City Won’t Raise Dam Height Long Fight Over Adding To Upriver Dam Ends For Now; City Won’t Appeal State Decision
After spending at least $400,000 on the project, the city of Spokane is giving up plans to raise a Spokane River dam - at least for the next six years.
“Obviously, we’re very, very disappointed,” said George Miller, design engineer for the city’s department of water and hydroelectric services. “We thought this was going to be a win-win proposition for the community, but it isn’t panning out that way.”
First proposed in the early 1980s, the plan called for adding 18 inches to the height of Upriver Dam so it could generate an additional $175,000 worth of electricity each year. Environmentalists, canoeists, fishermen and others fought the proposal, which would have stilled scenic rapids visible from the Centennial Trail in the Spokane Valley.
Last month, the Washington Department of Ecology denied a permit that was critical to the project. Appealing that decision could have cost $100,000, said Miller.
Even if the city won the appeal of the Ecology Department’s decision, it would have to negotiate with the U.S. Fish and Wildlife Service, which was concerned about the project’s effects on bald eagle habitat, Miller said.
Finally, it would have had to spend $771,000 to mitigate environmental damage staff for the Federal Energy Regulatory Commission said the project would cause.
“We’ve concluded that we’re at the breaking point where all the additional revenue that would be generated would go back into the project,” said Miller.
In the 1980s, the city paid $225,000 to 91 landowners whose riverfront property would have been partially flooded if the dam were raised. The city spent at least another $175,000 on engineering studies and other costs, said Miller.
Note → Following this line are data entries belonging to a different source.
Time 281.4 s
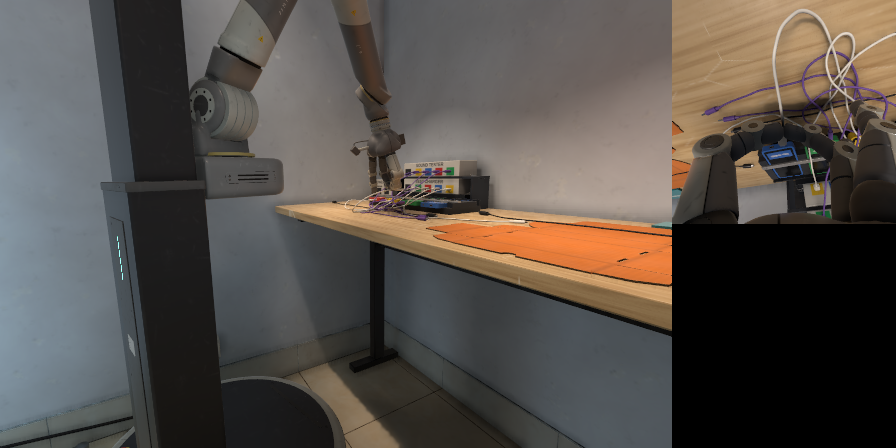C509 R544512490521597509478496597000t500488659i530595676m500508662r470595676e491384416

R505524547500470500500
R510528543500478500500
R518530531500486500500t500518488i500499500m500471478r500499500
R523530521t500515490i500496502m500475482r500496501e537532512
Miller and hydroelectric director Brad Blegen said it’s possible the plan could be revived after 2004. That’s when the city must renegotiate its contract to sell electricity to Washington Water Power Co.
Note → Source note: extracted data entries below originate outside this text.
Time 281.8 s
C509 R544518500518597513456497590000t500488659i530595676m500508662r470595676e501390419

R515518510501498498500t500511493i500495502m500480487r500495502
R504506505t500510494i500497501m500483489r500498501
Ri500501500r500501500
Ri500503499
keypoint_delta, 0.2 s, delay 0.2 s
The project may become financially feasible if energy deregulation causes electricity rates to climb at the time the new contract is being written, Blegen said.
Miller noted that many world leaders are becoming concerned about greenhouse gases. One way to reduce them, he said, is to replace fossil fuels with electricity produced from hydroelectric dams.
“Eventually, somebody may come to the conclusion that, regardless of some minor environmental problems, the best solution is to raise the (dam),” Miller said. , DataTimes ILLUSTRATION: Graphic: Upriver Dam proposal dropped
MEMO: This sidebar appeared with the story: ABOUT THE DAM One of six dams on the 110-mile-long Spokane River, Upriver Dam was built in 1910 and replaced in 1935. At 38 feet tall and 725 feet wide, it created a pool four miles long.